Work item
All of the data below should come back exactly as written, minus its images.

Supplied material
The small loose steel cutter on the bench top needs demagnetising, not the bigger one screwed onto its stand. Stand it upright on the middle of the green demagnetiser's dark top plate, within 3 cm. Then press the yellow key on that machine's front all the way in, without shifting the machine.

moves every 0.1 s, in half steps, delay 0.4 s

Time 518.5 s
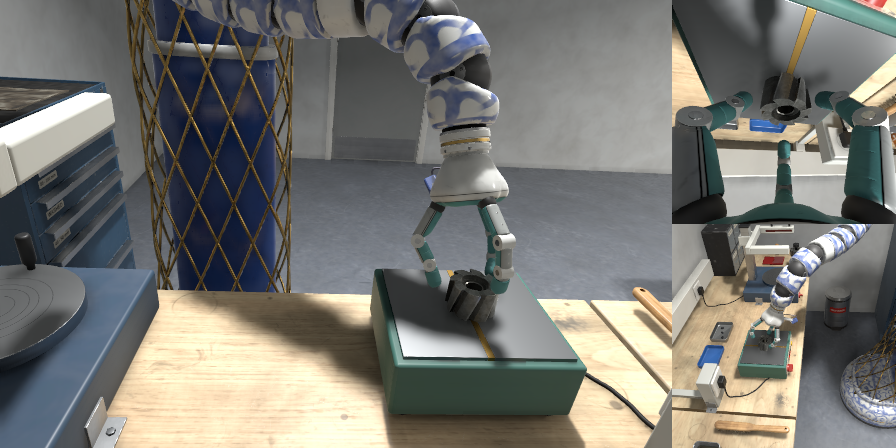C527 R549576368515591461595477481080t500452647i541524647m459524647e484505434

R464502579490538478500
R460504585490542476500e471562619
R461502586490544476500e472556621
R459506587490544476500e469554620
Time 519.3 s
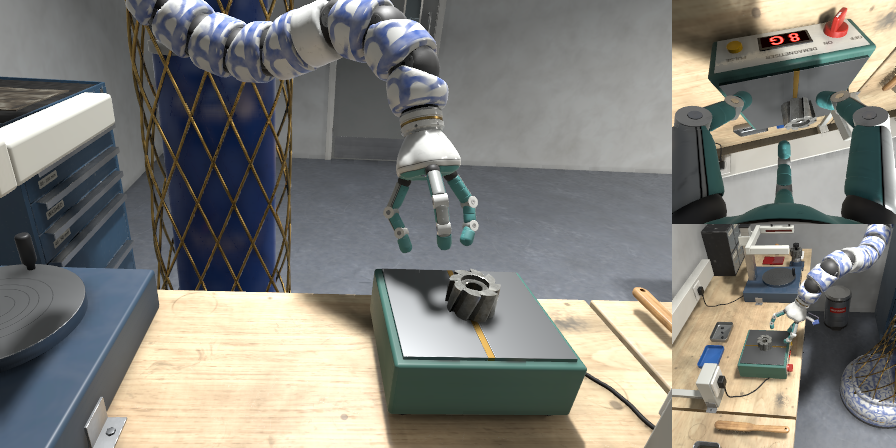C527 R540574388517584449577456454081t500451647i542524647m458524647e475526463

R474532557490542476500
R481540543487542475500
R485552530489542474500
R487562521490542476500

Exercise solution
The small loose steel cutter on the bench top needs demagnetising, not the bigger one screwed onto its stand. Stand it upright on the middle of the green demagnetiser's dark top plate, within 3 cm. Then press the yellow key on that machine's front all the way in, without shifting the machine.

moves every 0.1 s, in half steps, delay 0.4 s

Time 518.5 s
C527 R549576368515591461595477481080t500452647i541524647m459524647e484505434

R464502579490538478500
R460504585490542476500e471562619
R461502586490544476500e472556621
R459506587490544476500e469554620
Time 519.3 s
C527 R540574388517584449577456454081t500451647i542524647m458524647e475526463

R474532557490542476500
R481540543487542475500
R485552530489542474500
R487562521490542476500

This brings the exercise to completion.